Basketball shots and stopping rule [closed]

Question

Moved over from StackExchange.

You are taken to play a basketball game where you can shoot basketballs at n slots using a machine that is equally likely to shoot the balls into those n slots. You can stop whenever you see fit and get a reward based on your performance. For every slot with only one ball, you get \$1, for every slot with k balls (k>1), you lose \$k, empty slots don't count. What's your strategy to maximize your reward and what will your maximum reward be?

After some discussion, I think the stopping rule should be that you quit once $n\leq2x_1+4x_2$, where $x_1$ and $x_2$ are numbers of slots with one ball and more than one ball, respectively.

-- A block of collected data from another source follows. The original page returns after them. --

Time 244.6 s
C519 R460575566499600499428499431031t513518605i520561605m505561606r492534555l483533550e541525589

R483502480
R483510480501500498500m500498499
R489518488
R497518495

I'm having a hard time getting the maximum expected reward.

Answer 1

f you use the notation suggested in the mathexchange question: o is the number of baskets with one ball, s the number of baskets with more than one ball and n the total number of baskets, then the Bellman equation gives you

$$E(o,s) = \max\left(o-2s, \left(1-\frac{o}{n-s}\right) E(o+1,s) + \frac{o}{n-s}E(o-1,s+1)\right)$$

Now define the optionality function $V$ which represents the value of continuing shooting instead of just stopping

$$V(o,s) = E(o,s) - (o-2s)$$

Thus

$$V(o,s) = \max\left(0, \left(1-\frac{o}{n-s}\right) V(o+1,s) + \frac{o}{n-s}V(o-1,s+1) + \left(1-4\frac{o}{n-s}\right)\right)$$

Lemma $V(o,s) \geq \max(V(o+1,s),V(o,s+1))$ This can be verified by induction or by noting that having more balls in the baskets does not open up more options.

Thus, the optimal strategy is to stop playing when $4o+s\geq n$ The expected value of the game can be computed with dynamic programming.